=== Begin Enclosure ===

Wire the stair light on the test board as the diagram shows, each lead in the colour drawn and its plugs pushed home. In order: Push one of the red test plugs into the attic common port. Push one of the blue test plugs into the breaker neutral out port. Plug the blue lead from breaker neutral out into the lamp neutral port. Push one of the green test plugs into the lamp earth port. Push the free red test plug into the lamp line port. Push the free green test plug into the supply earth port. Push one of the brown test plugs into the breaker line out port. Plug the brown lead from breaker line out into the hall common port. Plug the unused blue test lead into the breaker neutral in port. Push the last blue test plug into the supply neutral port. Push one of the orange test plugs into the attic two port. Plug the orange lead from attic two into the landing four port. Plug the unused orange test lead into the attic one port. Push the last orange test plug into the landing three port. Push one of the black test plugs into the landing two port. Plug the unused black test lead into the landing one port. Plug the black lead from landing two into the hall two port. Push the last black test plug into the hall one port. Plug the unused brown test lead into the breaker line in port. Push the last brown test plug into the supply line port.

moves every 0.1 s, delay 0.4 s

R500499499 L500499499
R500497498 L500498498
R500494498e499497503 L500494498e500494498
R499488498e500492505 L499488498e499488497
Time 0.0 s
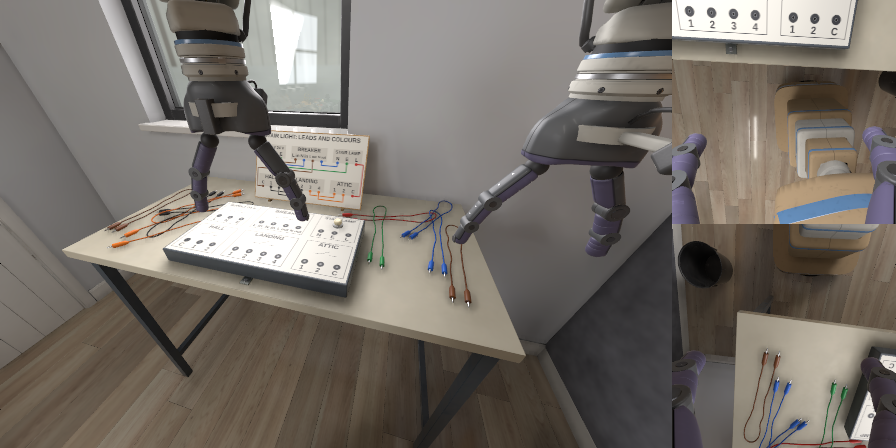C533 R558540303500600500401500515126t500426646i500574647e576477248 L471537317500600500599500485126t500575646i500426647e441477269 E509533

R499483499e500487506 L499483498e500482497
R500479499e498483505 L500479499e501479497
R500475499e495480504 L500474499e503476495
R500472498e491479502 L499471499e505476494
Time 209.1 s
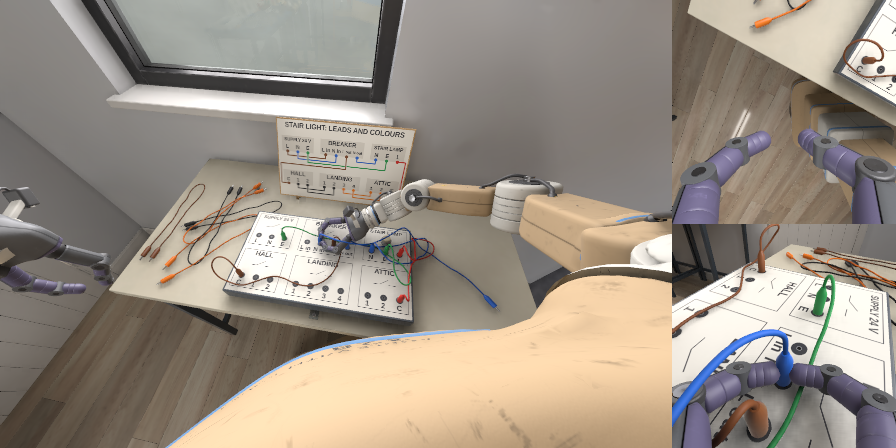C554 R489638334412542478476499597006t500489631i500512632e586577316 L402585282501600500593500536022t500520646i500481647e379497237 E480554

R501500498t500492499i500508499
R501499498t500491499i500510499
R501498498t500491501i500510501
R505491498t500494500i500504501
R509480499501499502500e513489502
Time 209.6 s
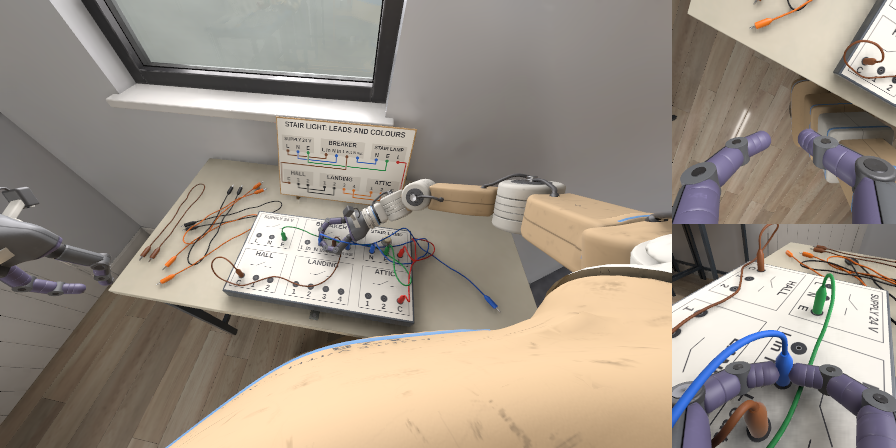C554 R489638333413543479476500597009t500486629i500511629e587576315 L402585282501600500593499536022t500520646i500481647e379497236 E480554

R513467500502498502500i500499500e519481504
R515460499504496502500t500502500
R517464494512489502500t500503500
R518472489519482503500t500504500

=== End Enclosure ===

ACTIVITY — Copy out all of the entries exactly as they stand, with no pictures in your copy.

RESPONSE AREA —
Wire the stair light on the test board as the diagram shows, each lead in the colour drawn and its plugs pushed home. In order: Push one of the red test plugs into the attic common port. Push one of the blue test plugs into the breaker neutral out port. Plug the blue lead from breaker neutral out into the lamp neutral port. Push one of the green test plugs into the lamp earth port. Push the free red test plug into the lamp line port. Push the free green test plug into the supply earth port. Push one of the brown test plugs into the breaker line out port. Plug the brown lead from breaker line out into the hall common port. Plug the unused blue test lead into the breaker neutral in port. Push the last blue test plug into the supply neutral port. Push one of the orange test plugs into the attic two port. Plug the orange lead from attic two into the landing four port. Plug the unused orange test lead into the attic one port. Push the last orange test plug into the landing three port. Push one of the black test plugs into the landing two port. Plug the unused black test lead into the landing one port. Plug the black lead from landing two into the hall two port. Push the last black test plug into the hall one port. Plug the unused brown test lead into the breaker line in port. Push the last brown test plug into the supply line port.

moves every 0.1 s, delay 0.4 s

R500499499 L500499499
R500497498 L500498498
R500494498e499497503 L500494498e500494498
R499488498e500492505 L499488498e499488497
Time 0.0 s
C533 R558540303500600500401500515126t500426646i500574647e576477248 L471537317500600500599500485126t500575646i500426647e441477269 E509533

R499483499e500487506 L499483498e500482497
R500479499e498483505 L500479499e501479497
R500475499e495480504 L500474499e503476495
R500472498e491479502 L499471499e505476494
Time 209.1 s
C554 R489638334412542478476499597006t500489631i500512632e586577316 L402585282501600500593500536022t500520646i500481647e379497237 E480554

R501500498t500492499i500508499
R501499498t500491499i500510499
R501498498t500491501i500510501
R505491498t500494500i500504501
R509480499501499502500e513489502
Time 209.6 s
C554 R489638333413543479476500597009t500486629i500511629e587576315 L402585282501600500593499536022t500520646i500481647e379497236 E480554

R513467500502498502500i500499500e519481504
R515460499504496502500t500502500
R517464494512489502500t500503500
R518472489519482503500t500504500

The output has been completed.